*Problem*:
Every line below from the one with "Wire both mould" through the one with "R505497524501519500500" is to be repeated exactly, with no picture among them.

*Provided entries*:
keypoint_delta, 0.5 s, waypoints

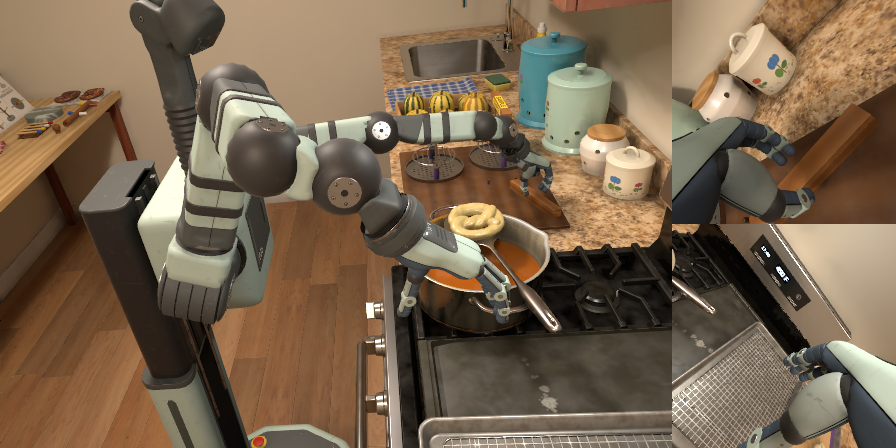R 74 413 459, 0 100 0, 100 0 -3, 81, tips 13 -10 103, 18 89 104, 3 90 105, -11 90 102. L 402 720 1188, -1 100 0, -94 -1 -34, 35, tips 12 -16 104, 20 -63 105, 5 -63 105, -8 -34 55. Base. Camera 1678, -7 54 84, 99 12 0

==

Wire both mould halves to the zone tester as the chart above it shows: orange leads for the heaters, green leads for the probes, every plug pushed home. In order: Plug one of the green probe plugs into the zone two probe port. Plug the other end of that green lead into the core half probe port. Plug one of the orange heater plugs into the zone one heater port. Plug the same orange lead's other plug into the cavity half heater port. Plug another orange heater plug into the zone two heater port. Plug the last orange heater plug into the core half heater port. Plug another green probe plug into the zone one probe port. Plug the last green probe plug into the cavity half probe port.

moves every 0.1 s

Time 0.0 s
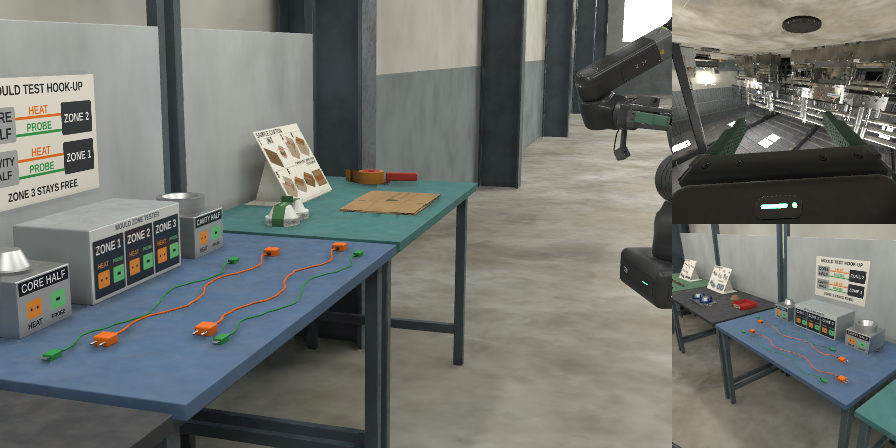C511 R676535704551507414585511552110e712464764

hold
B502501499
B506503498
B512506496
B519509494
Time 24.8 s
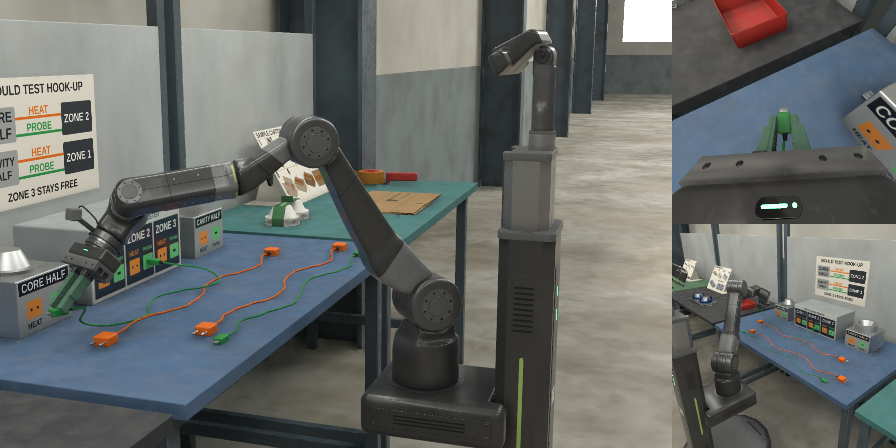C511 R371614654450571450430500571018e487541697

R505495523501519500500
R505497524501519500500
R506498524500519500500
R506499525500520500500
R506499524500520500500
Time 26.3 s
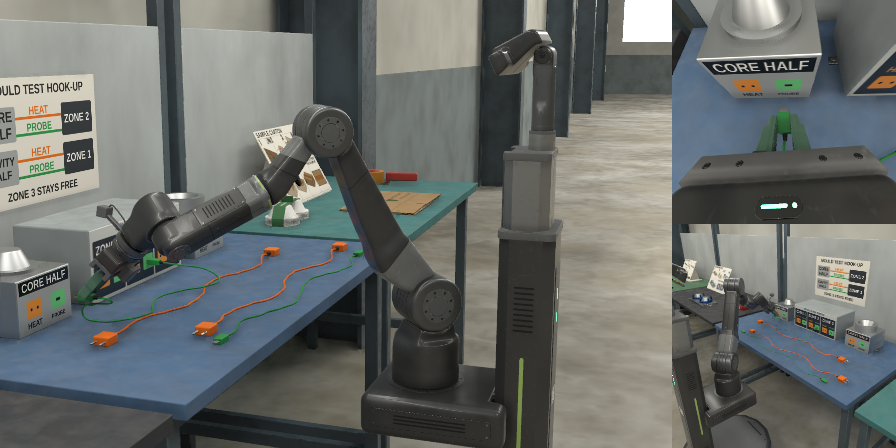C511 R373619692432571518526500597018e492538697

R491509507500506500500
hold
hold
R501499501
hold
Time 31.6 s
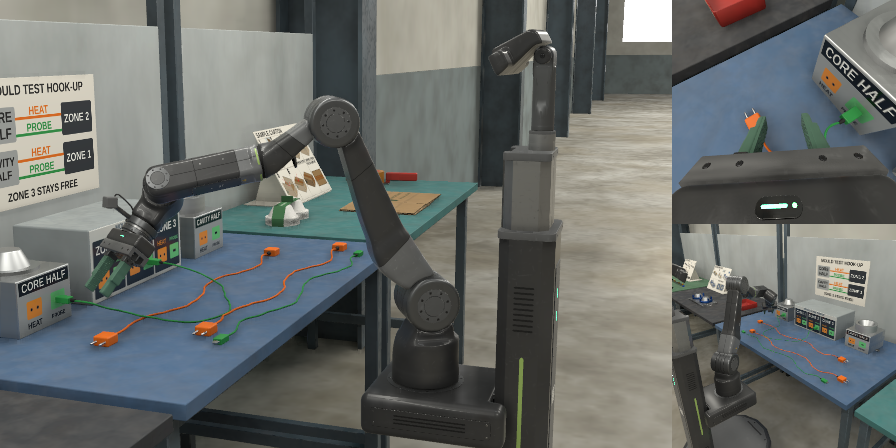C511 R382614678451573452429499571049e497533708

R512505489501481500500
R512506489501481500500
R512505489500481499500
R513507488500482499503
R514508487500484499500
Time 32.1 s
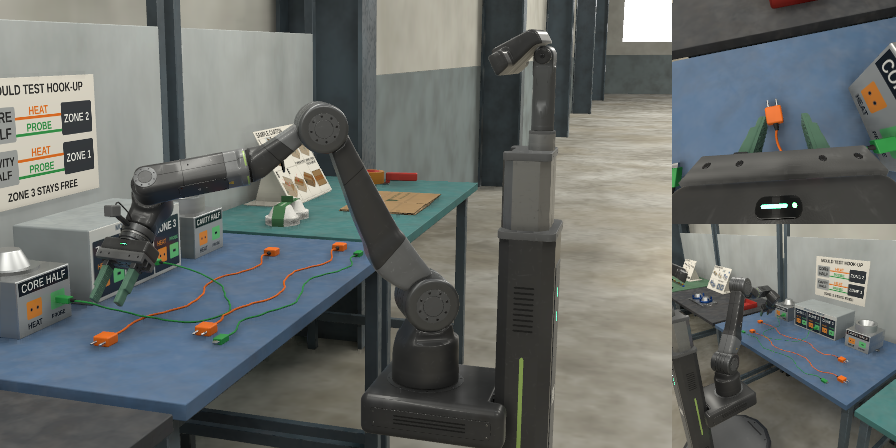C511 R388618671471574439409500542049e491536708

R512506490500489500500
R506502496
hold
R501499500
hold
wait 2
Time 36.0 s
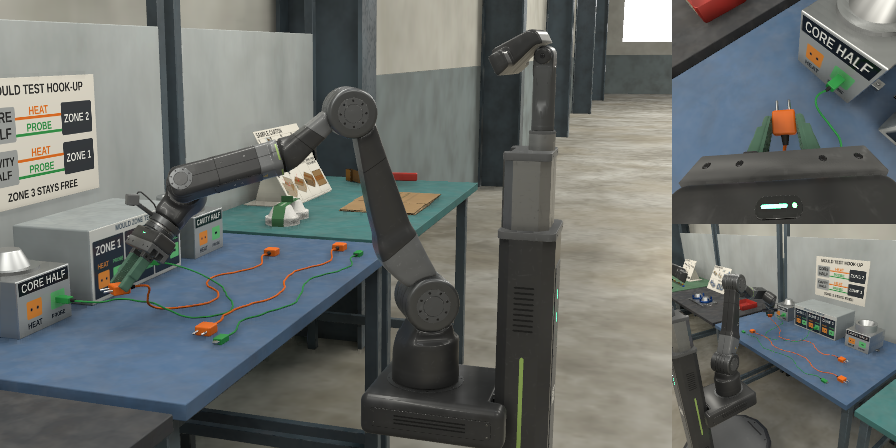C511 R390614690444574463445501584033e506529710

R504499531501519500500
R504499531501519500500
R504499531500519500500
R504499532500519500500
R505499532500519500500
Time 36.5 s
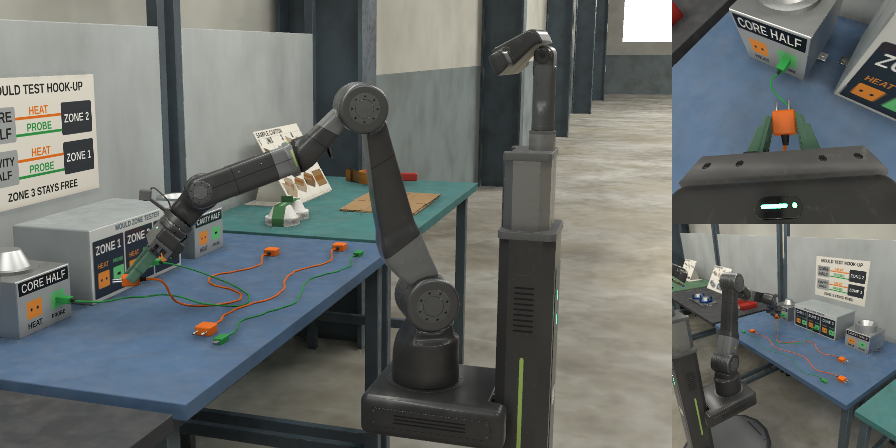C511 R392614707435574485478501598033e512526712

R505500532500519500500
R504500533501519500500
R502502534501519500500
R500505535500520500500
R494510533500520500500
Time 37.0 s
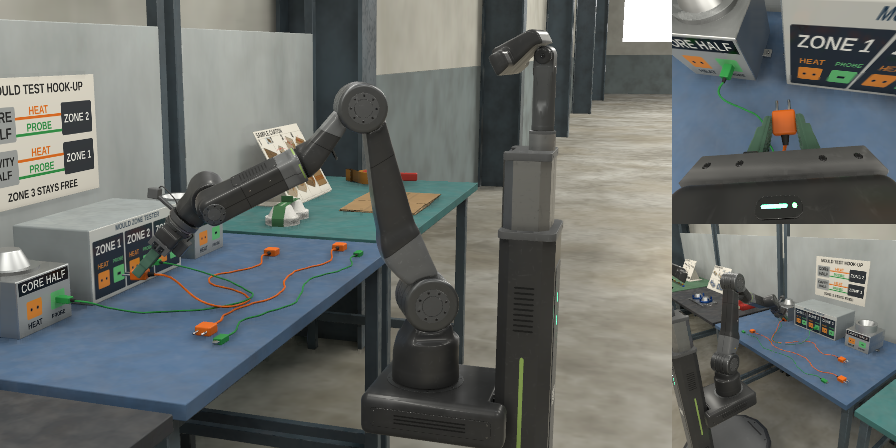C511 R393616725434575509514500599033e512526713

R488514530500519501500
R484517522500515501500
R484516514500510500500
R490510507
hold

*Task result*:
Wire both mould halves to the zone tester as the chart above it shows: orange leads for the heaters, green leads for the probes, every plug pushed home. In order: Plug one of the green probe plugs into the zone two probe port. Plug the other end of that green lead into the core half probe port. Plug one of the orange heater plugs into the zone one heater port. Plug the same orange lead's other plug into the cavity half heater port. Plug another orange heater plug into the zone two heater port. Plug the last orange heater plug into the core half heater port. Plug another green probe plug into the zone one probe port. Plug the last green probe plug into the cavity half probe port.

moves every 0.1 s

Time 0.0 s
C511 R676535704551507414585511552110e712464764

hold
B502501499
B506503498
B512506496
B519509494
Time 24.8 s
C511 R371614654450571450430500571018e487541697

R505495523501519500500
R505497524501519500500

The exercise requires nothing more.